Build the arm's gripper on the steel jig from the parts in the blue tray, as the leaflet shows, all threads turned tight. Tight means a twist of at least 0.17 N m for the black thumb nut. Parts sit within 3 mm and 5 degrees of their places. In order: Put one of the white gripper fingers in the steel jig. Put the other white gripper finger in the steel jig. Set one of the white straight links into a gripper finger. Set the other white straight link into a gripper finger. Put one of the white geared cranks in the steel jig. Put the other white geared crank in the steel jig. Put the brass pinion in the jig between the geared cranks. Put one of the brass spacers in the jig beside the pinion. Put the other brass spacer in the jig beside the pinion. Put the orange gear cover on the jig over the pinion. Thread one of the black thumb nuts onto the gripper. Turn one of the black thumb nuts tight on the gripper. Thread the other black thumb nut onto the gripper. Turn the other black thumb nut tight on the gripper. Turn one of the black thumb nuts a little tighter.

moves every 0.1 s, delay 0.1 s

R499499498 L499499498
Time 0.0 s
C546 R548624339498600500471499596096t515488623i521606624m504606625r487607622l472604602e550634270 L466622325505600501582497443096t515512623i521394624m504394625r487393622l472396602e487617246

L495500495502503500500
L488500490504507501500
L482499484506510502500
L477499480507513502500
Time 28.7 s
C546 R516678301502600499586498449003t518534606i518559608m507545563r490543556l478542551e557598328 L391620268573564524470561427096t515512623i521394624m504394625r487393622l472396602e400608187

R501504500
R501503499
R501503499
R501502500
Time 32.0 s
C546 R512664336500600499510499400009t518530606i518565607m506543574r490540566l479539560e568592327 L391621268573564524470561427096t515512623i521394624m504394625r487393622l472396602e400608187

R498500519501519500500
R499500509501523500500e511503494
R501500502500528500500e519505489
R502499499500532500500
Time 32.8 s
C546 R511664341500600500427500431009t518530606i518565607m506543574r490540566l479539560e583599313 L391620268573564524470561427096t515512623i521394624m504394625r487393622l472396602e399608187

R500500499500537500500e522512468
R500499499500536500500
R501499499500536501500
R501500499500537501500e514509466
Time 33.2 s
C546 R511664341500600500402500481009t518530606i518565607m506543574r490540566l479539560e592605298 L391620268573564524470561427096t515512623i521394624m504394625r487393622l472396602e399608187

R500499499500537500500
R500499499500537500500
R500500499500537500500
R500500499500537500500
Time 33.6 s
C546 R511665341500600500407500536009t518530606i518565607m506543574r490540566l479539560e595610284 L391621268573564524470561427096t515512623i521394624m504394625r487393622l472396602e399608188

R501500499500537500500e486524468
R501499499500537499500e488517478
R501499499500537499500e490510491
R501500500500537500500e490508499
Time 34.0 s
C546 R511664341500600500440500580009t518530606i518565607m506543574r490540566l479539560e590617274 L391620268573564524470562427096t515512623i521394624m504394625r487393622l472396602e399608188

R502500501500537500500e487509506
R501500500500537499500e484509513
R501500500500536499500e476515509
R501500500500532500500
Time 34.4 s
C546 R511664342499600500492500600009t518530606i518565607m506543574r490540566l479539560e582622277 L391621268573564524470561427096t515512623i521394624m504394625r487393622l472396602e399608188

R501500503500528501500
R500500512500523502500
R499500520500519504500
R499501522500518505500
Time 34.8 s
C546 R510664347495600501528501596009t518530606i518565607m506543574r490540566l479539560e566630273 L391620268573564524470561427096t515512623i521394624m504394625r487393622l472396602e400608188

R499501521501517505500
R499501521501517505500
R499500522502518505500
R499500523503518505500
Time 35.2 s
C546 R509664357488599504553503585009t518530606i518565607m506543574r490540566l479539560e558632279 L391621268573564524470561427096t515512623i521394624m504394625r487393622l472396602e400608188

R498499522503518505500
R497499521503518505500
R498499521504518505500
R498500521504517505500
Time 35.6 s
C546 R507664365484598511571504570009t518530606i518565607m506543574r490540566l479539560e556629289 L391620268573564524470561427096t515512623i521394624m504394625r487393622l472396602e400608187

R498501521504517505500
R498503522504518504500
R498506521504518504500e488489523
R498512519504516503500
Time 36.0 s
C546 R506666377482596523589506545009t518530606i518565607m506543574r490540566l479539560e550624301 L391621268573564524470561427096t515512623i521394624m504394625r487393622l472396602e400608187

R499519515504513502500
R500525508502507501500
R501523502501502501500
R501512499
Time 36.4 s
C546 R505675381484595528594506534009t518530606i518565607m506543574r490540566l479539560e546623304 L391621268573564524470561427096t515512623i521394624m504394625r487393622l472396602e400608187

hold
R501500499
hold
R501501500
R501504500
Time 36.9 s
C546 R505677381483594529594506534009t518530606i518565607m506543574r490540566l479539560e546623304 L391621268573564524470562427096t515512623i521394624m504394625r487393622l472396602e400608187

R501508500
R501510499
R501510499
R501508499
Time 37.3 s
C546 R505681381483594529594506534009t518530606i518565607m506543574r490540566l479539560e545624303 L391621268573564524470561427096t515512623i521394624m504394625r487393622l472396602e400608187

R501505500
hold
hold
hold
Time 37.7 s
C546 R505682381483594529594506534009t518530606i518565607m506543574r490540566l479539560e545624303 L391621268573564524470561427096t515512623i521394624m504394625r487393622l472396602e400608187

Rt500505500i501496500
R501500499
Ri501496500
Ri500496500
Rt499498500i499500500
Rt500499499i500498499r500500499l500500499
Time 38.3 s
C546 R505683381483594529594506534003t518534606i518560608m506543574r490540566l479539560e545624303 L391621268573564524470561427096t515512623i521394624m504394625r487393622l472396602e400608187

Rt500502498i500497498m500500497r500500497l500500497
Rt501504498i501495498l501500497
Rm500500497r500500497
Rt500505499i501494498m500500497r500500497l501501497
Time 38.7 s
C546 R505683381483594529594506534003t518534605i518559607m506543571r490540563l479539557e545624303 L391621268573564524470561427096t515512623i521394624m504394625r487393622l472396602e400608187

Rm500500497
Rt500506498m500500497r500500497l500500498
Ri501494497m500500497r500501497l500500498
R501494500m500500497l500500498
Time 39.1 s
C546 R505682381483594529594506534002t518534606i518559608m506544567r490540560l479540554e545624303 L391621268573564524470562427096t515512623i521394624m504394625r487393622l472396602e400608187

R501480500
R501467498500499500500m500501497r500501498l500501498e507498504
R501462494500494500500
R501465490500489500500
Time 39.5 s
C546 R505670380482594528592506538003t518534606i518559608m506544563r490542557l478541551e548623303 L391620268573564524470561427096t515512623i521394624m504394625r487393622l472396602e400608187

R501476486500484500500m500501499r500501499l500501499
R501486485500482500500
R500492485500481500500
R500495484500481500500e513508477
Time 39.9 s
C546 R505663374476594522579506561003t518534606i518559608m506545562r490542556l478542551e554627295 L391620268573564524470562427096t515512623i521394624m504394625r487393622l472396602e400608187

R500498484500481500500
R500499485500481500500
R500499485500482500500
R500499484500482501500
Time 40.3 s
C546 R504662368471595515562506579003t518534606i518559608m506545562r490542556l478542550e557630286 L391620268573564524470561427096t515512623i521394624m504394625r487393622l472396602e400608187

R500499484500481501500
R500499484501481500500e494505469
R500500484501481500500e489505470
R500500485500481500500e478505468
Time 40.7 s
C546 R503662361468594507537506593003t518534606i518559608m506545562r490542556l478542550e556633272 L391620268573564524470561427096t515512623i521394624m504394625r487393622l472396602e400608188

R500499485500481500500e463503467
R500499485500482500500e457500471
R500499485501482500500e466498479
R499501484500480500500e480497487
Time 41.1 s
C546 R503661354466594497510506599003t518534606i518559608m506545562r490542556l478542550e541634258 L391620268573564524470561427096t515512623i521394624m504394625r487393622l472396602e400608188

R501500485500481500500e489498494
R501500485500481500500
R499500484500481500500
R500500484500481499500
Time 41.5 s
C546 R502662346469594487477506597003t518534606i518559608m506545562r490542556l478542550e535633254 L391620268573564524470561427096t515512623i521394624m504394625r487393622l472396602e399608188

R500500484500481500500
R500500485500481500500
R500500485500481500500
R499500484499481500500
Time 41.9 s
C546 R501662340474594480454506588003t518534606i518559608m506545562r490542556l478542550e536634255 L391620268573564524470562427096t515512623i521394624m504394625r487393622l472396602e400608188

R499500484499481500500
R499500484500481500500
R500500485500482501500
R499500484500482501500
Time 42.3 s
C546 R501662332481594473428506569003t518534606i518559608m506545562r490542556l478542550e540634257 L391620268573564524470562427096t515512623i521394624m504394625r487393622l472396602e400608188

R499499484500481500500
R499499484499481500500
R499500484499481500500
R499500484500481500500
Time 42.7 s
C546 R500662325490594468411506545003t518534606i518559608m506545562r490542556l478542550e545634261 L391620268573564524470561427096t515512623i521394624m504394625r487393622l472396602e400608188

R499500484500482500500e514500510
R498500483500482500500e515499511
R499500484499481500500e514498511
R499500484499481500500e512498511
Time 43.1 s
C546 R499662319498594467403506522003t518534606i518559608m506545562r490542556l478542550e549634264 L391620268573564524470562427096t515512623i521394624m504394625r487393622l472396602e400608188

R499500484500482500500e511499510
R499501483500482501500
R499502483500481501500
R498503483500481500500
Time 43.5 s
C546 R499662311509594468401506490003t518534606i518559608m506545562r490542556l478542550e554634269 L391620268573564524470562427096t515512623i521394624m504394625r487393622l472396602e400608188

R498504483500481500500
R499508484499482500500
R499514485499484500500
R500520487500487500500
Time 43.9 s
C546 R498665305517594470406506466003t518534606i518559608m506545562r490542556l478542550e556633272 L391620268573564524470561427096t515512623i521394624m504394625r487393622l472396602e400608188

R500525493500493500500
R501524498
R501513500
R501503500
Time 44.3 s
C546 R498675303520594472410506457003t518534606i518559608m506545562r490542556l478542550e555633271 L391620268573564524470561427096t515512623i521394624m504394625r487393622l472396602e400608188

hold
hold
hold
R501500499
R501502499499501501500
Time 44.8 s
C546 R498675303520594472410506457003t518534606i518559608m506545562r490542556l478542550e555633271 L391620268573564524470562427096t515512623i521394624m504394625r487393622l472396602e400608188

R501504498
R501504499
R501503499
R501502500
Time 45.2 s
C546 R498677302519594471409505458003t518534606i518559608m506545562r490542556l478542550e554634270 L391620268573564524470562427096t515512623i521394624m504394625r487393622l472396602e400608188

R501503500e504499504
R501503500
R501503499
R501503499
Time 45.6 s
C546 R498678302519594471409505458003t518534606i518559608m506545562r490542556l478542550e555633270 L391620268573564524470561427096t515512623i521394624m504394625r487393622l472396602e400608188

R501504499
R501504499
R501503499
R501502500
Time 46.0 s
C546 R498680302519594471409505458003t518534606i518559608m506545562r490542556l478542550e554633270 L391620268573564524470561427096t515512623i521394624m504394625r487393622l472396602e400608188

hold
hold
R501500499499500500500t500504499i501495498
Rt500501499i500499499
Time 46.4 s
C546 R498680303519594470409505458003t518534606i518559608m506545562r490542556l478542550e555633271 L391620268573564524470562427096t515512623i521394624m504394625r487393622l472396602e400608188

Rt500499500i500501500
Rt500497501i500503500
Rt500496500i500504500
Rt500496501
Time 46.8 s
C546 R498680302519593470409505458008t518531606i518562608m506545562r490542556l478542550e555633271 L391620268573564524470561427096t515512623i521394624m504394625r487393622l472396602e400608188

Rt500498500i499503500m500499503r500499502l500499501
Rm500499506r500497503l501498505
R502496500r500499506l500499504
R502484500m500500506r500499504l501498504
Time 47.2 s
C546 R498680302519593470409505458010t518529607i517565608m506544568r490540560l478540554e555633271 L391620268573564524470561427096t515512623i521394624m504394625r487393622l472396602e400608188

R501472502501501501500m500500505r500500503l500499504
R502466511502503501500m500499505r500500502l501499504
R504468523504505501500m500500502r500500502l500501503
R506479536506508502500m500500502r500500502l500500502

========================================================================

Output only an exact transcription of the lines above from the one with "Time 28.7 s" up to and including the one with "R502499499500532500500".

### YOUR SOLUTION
Time 28.7 s
C546 R516678301502600499586498449003t518534606i518559608m507545563r490543556l478542551e557598328 L391620268573564524470561427096t515512623i521394624m504394625r487393622l472396602e400608187

R501504500
R501503499
R501503499
R501502500
Time 32.0 s
C546 R512664336500600499510499400009t518530606i518565607m506543574r490540566l479539560e568592327 L391621268573564524470561427096t515512623i521394624m504394625r487393622l472396602e400608187

R498500519501519500500
R499500509501523500500e511503494
R501500502500528500500e519505489
R502499499500532500500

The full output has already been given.